GC B cells must also be under considerable pressure to maintain DNA methylation patterning during their rapid proliferative phase, and our data show that they do indeed retain the same overall DNA methylation levels as NBCs. To determine which DNMTs are most essential to the GC B-cell phenotype we examined their relative transcriptional abundance by Q-PCR in NBCs and GC B cells. DNMT1 levels were highly up-regulated whereas DNMT3A and DNMT3B did not vary significantly or were down-regulated (Figure 3A). Up-regulation of DNMT1 was comparable in magnitude to other GC B-cell induced genes such as BCL6 and PCNA. Immunoblots confirmed the increased expression of DNMT1 in GC B cells versus NBCs (Figure 3B). To further delineate the patterns of expression of DNMTs in situ we performed immunohistochemistry for DNMT1, DNMT3A, and DNMT3B in normal reactive tonsillar tissue (Figure 3C-F and supplemental Figure 6A-C). High levels of DNMT1 were detected in GC B cells, particularly in the dark zone (centroblasts) with gradual decrease of expression in the light zone (centrocytes; Figure 3C). DNMT1 was localized to the nuclei of these B cells (Figure 3C inset). DNMT1 expression was not detected in CD68+ histiocytes, IgD+ NBCs, CD3+ T cells or CD21+ follicular dendritic cells (Figure 3C-F and supplemental Figure 6A). DNMT3A was preferentially expressed in NBCs as well as CD68+ histiocytes, CD21+ FDCs and CD3+ T cells within the germinal center (supplemental Figure 6B). DNMT3B was expressed in a subset of CD79A+ B cells within the light and dark zones of the GC, a subset of CD3+ T cells and CD21+ FDCs, but not in GC CD68+ histiocytes (supplemental Figure 6C).
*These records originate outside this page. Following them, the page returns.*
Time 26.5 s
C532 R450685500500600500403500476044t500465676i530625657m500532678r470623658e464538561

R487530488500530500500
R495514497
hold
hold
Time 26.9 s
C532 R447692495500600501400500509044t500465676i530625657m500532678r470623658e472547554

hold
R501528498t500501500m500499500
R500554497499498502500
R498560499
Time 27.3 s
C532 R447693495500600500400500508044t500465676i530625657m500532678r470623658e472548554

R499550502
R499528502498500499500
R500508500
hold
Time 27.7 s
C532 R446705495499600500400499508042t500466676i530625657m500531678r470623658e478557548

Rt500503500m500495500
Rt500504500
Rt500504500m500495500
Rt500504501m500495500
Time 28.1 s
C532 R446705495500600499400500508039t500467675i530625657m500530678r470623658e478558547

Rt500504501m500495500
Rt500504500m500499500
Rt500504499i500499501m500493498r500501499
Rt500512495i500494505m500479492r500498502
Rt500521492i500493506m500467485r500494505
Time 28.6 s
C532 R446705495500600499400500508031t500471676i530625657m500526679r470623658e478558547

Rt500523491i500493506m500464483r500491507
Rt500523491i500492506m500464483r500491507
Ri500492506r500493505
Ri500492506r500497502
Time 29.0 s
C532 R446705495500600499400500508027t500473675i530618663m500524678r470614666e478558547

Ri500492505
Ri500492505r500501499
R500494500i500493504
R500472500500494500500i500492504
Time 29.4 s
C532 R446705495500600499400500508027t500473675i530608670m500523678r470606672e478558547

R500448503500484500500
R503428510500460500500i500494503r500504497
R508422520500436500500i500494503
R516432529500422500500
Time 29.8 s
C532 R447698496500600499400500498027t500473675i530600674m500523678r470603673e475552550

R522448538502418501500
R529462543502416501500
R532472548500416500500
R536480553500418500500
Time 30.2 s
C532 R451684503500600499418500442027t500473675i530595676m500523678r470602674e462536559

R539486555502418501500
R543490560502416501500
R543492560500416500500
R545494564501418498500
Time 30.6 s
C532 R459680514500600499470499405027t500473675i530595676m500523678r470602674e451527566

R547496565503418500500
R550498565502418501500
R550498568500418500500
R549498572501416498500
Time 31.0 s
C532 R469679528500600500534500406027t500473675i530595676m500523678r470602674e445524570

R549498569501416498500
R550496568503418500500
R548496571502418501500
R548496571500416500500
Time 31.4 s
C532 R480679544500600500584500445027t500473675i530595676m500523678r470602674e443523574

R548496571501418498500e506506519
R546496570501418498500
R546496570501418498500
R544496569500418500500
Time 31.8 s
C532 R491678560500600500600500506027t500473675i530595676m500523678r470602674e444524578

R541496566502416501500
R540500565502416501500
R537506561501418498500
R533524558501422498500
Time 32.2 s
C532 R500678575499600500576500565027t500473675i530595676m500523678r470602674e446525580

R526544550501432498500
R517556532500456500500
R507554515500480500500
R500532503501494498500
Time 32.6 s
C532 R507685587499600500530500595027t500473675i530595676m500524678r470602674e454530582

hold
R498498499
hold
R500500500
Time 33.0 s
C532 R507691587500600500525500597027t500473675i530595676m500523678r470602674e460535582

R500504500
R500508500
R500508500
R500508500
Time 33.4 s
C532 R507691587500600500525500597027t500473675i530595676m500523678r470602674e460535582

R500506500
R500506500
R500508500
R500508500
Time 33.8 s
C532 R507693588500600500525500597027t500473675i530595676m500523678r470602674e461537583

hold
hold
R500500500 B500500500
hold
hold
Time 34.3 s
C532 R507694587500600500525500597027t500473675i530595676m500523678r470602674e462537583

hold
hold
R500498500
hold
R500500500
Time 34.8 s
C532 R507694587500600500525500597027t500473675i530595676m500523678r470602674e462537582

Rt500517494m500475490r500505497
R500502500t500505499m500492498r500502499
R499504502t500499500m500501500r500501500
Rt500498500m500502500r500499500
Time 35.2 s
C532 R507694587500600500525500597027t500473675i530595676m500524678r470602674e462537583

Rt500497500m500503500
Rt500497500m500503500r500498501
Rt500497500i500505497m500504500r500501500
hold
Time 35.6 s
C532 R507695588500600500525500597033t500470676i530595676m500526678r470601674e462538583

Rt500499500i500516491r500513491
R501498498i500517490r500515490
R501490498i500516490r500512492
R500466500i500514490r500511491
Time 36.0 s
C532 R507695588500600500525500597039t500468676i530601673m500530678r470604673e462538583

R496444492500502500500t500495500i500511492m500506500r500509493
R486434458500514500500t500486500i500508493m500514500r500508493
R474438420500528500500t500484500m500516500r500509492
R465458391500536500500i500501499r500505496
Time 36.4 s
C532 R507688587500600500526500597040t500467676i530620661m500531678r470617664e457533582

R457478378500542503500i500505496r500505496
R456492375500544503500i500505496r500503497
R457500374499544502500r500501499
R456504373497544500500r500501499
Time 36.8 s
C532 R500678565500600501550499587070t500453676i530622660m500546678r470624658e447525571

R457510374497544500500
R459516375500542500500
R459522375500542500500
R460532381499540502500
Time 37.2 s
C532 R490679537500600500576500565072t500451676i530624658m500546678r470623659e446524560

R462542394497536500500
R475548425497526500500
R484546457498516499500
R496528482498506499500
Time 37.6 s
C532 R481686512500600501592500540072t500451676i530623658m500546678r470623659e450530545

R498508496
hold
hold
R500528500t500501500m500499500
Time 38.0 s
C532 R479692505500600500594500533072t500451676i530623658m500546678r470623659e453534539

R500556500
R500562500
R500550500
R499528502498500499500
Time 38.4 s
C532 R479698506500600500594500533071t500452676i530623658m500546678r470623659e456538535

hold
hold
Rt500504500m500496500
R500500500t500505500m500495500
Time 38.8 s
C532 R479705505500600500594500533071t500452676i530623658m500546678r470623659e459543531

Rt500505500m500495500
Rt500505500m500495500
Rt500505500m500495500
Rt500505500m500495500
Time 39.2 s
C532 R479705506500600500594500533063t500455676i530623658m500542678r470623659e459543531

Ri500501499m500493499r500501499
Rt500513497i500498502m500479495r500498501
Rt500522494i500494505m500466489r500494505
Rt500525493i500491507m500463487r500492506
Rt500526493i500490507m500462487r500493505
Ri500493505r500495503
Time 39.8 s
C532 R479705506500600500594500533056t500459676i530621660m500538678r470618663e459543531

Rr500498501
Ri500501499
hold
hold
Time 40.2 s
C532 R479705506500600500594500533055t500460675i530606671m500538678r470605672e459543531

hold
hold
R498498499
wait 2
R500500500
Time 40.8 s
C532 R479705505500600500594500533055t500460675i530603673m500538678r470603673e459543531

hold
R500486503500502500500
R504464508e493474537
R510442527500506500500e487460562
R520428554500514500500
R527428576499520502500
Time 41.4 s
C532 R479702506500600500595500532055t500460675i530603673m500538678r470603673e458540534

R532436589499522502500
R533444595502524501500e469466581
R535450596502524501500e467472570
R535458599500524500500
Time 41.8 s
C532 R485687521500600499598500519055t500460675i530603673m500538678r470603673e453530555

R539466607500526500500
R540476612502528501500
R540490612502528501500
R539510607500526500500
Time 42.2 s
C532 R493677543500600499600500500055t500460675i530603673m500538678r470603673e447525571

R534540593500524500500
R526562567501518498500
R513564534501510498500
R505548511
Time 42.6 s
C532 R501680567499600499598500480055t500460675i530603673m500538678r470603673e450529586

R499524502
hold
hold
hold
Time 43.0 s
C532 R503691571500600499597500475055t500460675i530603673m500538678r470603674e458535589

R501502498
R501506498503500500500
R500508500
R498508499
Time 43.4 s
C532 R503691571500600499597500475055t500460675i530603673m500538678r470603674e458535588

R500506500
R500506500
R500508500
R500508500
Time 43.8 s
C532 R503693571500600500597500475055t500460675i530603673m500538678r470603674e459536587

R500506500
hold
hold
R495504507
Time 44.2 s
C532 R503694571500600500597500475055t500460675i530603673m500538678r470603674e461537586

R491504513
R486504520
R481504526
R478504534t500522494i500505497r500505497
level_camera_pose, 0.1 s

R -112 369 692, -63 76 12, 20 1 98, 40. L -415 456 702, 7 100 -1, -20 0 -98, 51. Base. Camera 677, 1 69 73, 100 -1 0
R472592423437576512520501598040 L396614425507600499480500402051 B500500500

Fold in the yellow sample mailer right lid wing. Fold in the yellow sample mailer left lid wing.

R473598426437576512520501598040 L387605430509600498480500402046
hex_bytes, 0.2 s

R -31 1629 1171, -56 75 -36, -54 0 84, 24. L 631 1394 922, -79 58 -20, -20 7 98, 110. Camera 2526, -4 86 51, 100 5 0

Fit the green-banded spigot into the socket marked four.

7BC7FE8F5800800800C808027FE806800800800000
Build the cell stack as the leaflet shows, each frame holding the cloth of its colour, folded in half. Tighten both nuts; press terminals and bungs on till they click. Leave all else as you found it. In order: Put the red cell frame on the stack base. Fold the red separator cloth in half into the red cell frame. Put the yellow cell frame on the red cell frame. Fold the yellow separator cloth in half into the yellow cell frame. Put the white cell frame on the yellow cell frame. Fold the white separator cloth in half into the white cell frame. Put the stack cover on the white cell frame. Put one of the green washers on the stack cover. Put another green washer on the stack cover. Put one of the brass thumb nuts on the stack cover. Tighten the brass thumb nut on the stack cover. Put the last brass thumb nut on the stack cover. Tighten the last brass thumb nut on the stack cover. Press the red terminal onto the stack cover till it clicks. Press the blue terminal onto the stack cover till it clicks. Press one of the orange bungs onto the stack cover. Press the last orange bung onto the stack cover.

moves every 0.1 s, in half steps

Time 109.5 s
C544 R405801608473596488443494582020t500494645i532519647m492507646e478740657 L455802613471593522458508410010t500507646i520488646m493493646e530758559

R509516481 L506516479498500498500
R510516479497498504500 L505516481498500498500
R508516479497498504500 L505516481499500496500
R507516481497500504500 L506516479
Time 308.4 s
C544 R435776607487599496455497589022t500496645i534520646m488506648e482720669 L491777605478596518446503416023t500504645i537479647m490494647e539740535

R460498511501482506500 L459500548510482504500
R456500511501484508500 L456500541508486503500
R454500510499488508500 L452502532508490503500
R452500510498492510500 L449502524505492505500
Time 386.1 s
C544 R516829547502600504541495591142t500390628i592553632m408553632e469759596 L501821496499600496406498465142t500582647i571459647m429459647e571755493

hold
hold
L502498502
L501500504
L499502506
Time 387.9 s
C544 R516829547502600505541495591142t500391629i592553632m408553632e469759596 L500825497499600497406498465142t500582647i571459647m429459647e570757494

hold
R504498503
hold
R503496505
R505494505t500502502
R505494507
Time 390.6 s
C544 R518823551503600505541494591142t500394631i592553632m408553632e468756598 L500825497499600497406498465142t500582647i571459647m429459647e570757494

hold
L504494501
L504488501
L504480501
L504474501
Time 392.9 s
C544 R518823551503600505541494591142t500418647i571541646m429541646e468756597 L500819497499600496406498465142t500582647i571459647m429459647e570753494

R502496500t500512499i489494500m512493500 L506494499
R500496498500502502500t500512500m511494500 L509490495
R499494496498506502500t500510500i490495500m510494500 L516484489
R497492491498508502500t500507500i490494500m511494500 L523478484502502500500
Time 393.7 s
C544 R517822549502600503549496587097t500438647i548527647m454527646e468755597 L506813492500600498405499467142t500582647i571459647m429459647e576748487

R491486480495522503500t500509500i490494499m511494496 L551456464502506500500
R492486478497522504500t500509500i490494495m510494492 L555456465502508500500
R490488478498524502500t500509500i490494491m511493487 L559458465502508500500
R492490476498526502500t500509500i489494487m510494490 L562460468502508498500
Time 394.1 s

Altogether, DNMT1 is the most highly expressed DNA methyltransferase in GC B cells, although DNMT3B is also present (summary in supplemental Table 8).

Figure 3

DNMT1 is highly expressed in GC B cells. (A) Relative transcript abundance of DNMT1, DNMT3A, and DNMT3B as well as the GC B-cell specific transcripts PCNA and BCL6 were measured by QPCR. The y-axis depicts the fold difference of relative expression of each transcript in GC B cells versus NB cells. (B) Immunoblotting with anti-DNMT1 antibody was performed in GC B cells and NB cells as indicated, using actin as loading control. (C-F) Immunohistochemical double-staining in reactive human tonsillar tissue delineates expression of DNMT1 (dark purple nuclear staining), (C) in the germinal center CD79A+ (membranous brown staining) B cells and not in (D) CD68+ (membranous brown staining) tingible-body macrophages or (E) IgD+ (membranous brown staining) NB cells, or (F) CD3+ (membranous brown staining) T cells.

Figure 3

DNMT1 is highly expressed in GC B cells. (A) Relative transcript abundance of DNMT1, DNMT3A, and DNMT3B as well as the GC B-cell specific transcripts PCNA and BCL6 were measured by QPCR. The y-axis depicts the fold difference of relative expression of each transcript in GC B cells versus NB cells. (B) Immunoblotting with anti-DNMT1 antibody was performed in GC B cells and NB cells as indicated, using actin as loading control. (C-F) Immunohistochemical double-staining in reactive human tonsillar tissue delineates expression of DNMT1 (dark purple nuclear staining), (C) in the germinal center CD79A+ (membranous brown staining) B cells and not in (D) CD68+ (membranous brown staining) tingible-body macrophages or (E) IgD+ (membranous brown staining) NB cells, or (F) CD3+ (membranous brown staining) T cells.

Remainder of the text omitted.